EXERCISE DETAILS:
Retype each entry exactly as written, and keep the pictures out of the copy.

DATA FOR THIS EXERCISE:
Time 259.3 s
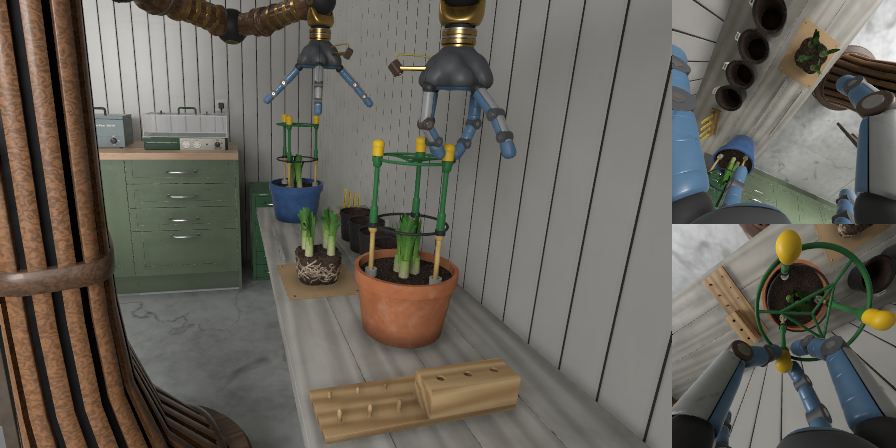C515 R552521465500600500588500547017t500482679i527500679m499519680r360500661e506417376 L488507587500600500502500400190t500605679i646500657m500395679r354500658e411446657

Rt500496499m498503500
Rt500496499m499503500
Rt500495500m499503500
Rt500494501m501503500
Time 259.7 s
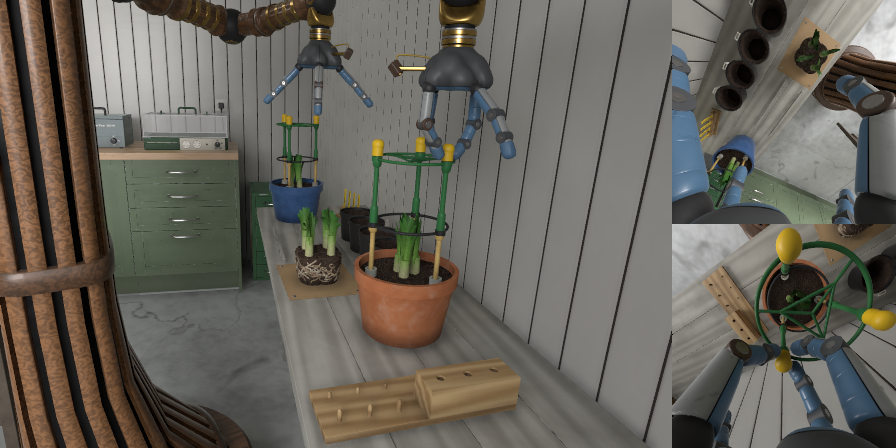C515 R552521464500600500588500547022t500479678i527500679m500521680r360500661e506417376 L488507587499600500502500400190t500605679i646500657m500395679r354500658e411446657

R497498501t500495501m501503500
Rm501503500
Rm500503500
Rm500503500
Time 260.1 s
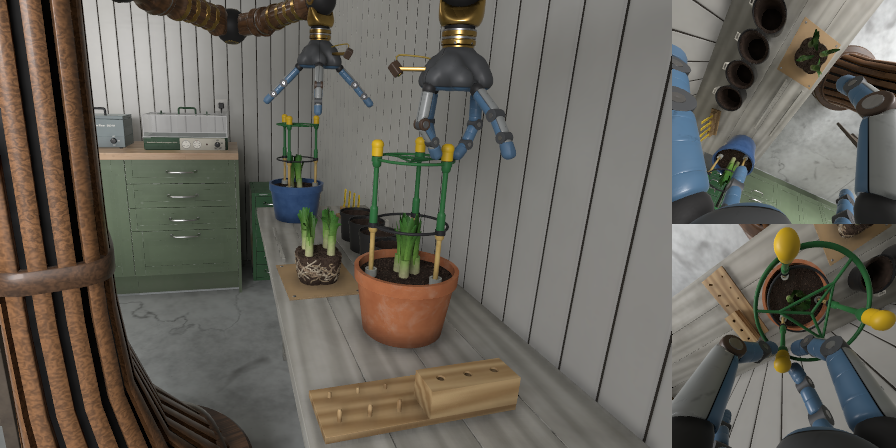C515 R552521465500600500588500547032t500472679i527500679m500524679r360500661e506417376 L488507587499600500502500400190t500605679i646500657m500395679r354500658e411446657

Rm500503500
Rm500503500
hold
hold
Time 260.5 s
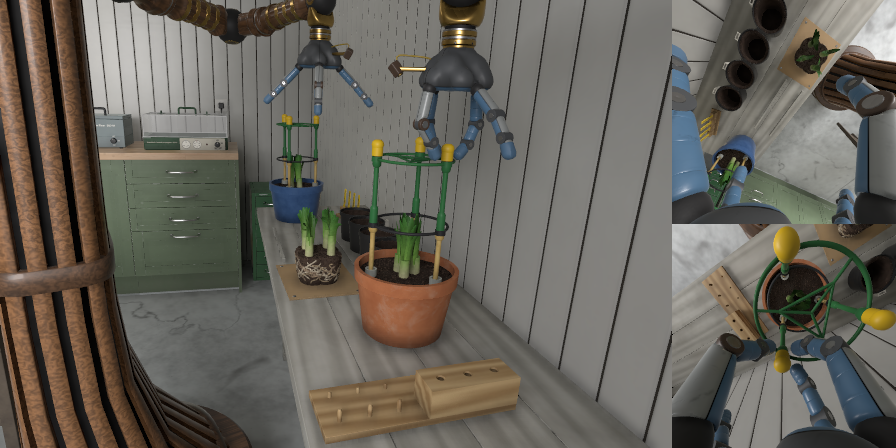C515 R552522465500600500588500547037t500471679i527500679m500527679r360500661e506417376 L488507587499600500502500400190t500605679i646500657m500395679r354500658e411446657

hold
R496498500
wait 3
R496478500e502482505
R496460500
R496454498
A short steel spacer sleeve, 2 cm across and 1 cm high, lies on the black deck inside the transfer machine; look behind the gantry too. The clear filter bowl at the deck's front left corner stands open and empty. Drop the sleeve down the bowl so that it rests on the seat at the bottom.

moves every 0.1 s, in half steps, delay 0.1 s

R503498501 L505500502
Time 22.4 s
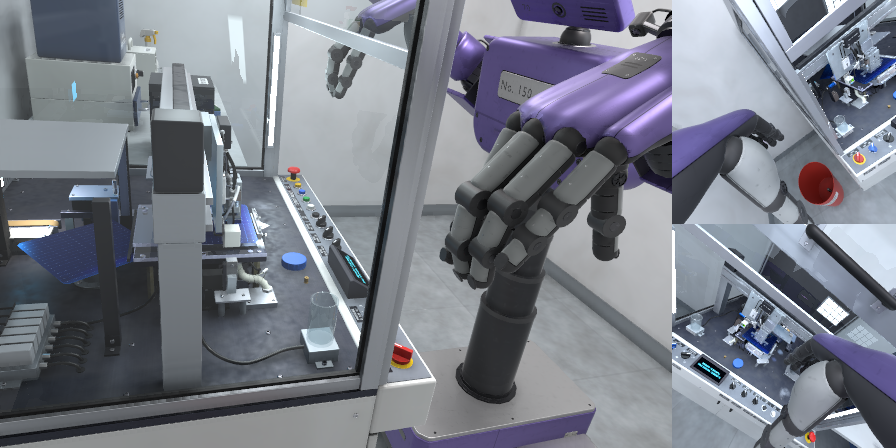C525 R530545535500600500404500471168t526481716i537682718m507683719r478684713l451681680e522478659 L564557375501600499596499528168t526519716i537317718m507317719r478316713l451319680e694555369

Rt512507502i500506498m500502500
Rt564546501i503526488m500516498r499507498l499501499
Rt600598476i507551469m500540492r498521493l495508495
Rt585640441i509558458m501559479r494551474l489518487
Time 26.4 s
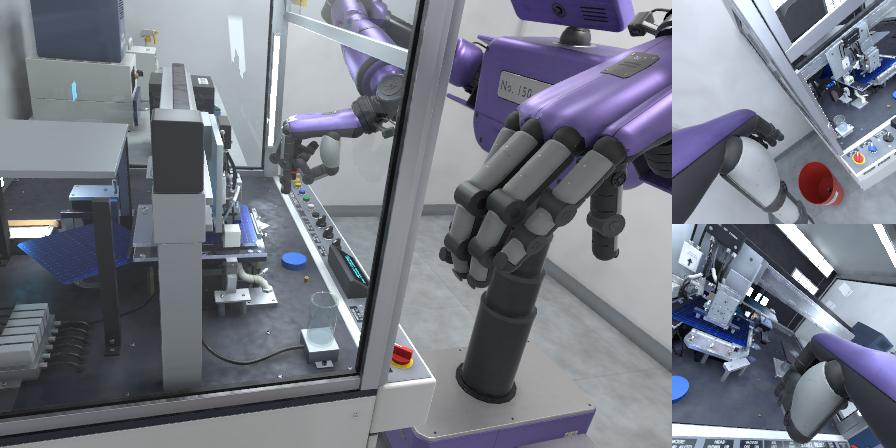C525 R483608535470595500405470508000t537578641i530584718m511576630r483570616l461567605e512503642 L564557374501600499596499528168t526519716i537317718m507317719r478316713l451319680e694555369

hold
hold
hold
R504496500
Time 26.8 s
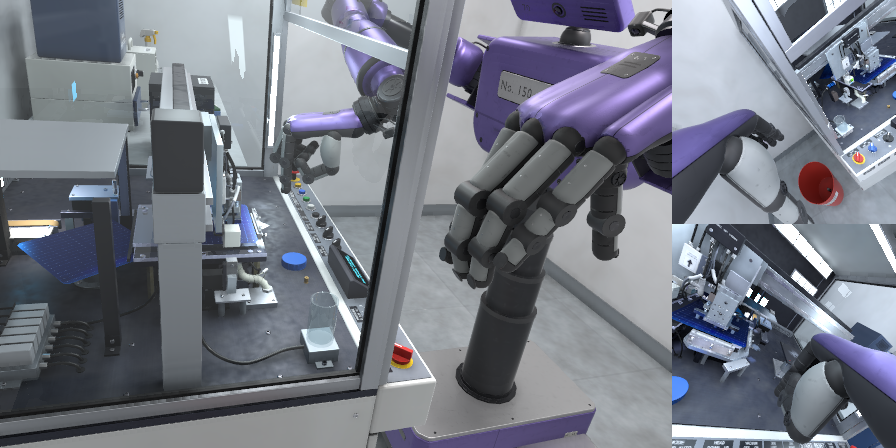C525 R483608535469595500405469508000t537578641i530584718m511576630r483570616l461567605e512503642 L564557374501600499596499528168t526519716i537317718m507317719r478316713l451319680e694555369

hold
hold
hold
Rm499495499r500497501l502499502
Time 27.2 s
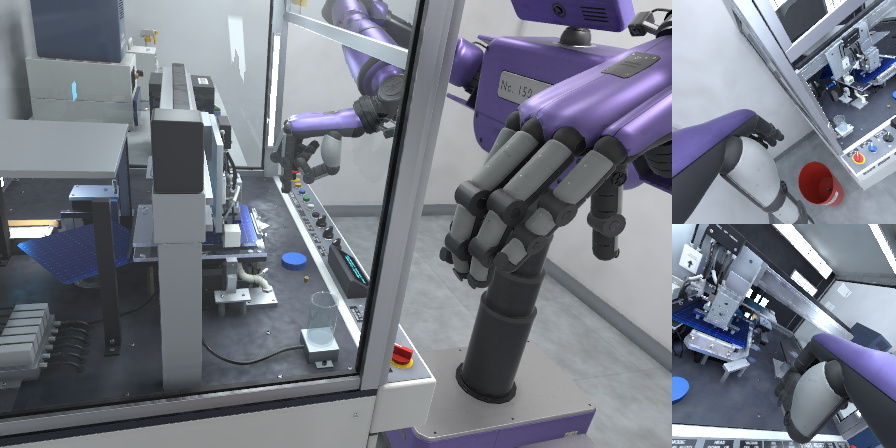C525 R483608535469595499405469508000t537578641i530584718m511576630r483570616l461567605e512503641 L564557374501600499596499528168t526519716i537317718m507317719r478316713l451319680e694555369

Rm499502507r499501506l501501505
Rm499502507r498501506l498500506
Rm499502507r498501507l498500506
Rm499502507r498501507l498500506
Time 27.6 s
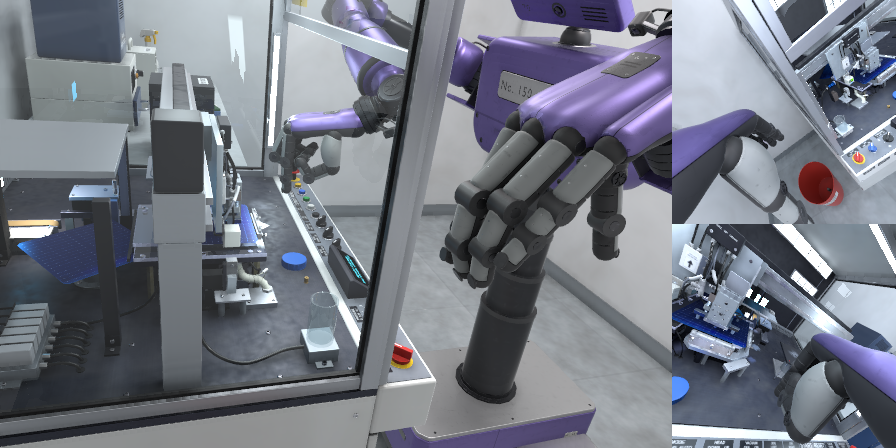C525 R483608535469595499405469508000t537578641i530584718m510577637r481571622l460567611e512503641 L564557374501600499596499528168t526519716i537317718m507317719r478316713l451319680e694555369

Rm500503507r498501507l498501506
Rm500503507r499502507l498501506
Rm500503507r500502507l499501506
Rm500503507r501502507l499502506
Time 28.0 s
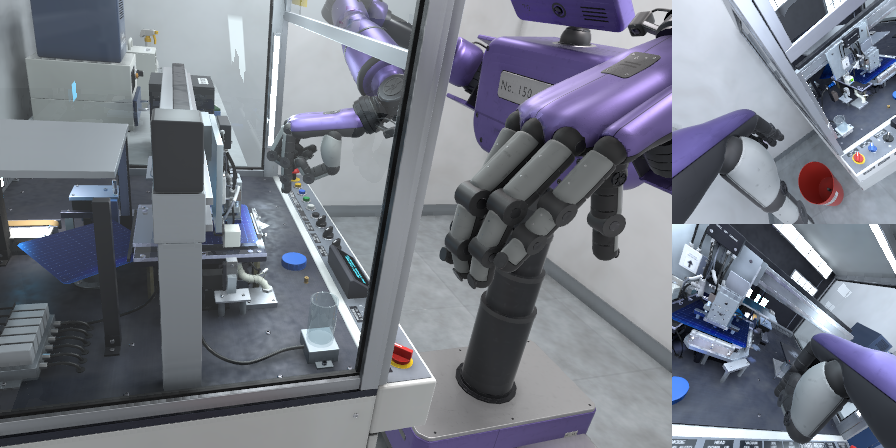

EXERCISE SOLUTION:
Time 259.3 s
C515 R552521465500600500588500547017t500482679i527500679m499519680r360500661e506417376 L488507587500600500502500400190t500605679i646500657m500395679r354500658e411446657

Rt500496499m498503500
Rt500496499m499503500
Rt500495500m499503500
Rt500494501m501503500
Time 259.7 s
C515 R552521464500600500588500547022t500479678i527500679m500521680r360500661e506417376 L488507587499600500502500400190t500605679i646500657m500395679r354500658e411446657

R497498501t500495501m501503500
Rm501503500
Rm500503500
Rm500503500
Time 260.1 s
C515 R552521465500600500588500547032t500472679i527500679m500524679r360500661e506417376 L488507587499600500502500400190t500605679i646500657m500395679r354500658e411446657

Rm500503500
Rm500503500
hold
hold
Time 260.5 s
C515 R552522465500600500588500547037t500471679i527500679m500527679r360500661e506417376 L488507587499600500502500400190t500605679i646500657m500395679r354500658e411446657

hold
R496498500
wait 3
R496478500e502482505
R496460500
R496454498
A short steel spacer sleeve, 2 cm across and 1 cm high, lies on the black deck inside the transfer machine; look behind the gantry too. The clear filter bowl at the deck's front left corner stands open and empty. Drop the sleeve down the bowl so that it rests on the seat at the bottom.

moves every 0.1 s, in half steps, delay 0.1 s

R503498501 L505500502
Time 22.4 s
C525 R530545535500600500404500471168t526481716i537682718m507683719r478684713l451681680e522478659 L564557375501600499596499528168t526519716i537317718m507317719r478316713l451319680e694555369

Rt512507502i500506498m500502500
Rt564546501i503526488m500516498r499507498l499501499
Rt600598476i507551469m500540492r498521493l495508495
Rt585640441i509558458m501559479r494551474l489518487
Time 26.4 s
C525 R483608535470595500405470508000t537578641i530584718m511576630r483570616l461567605e512503642 L564557374501600499596499528168t526519716i537317718m507317719r478316713l451319680e694555369

hold
hold
hold
R504496500
Time 26.8 s
C525 R483608535469595500405469508000t537578641i530584718m511576630r483570616l461567605e512503642 L564557374501600499596499528168t526519716i537317718m507317719r478316713l451319680e694555369

hold
hold
hold
Rm499495499r500497501l502499502
Time 27.2 s
C525 R483608535469595499405469508000t537578641i530584718m511576630r483570616l461567605e512503641 L564557374501600499596499528168t526519716i537317718m507317719r478316713l451319680e694555369

Rm499502507r499501506l501501505
Rm499502507r498501506l498500506
Rm499502507r498501507l498500506
Rm499502507r498501507l498500506
Time 27.6 s
C525 R483608535469595499405469508000t537578641i530584718m510577637r481571622l460567611e512503641 L564557374501600499596499528168t526519716i537317718m507317719r478316713l451319680e694555369

Rm500503507r498501507l498501506
Rm500503507r499502507l498501506
Rm500503507r500502507l499501506
Rm500503507r501502507l499502506
Time 28.0 s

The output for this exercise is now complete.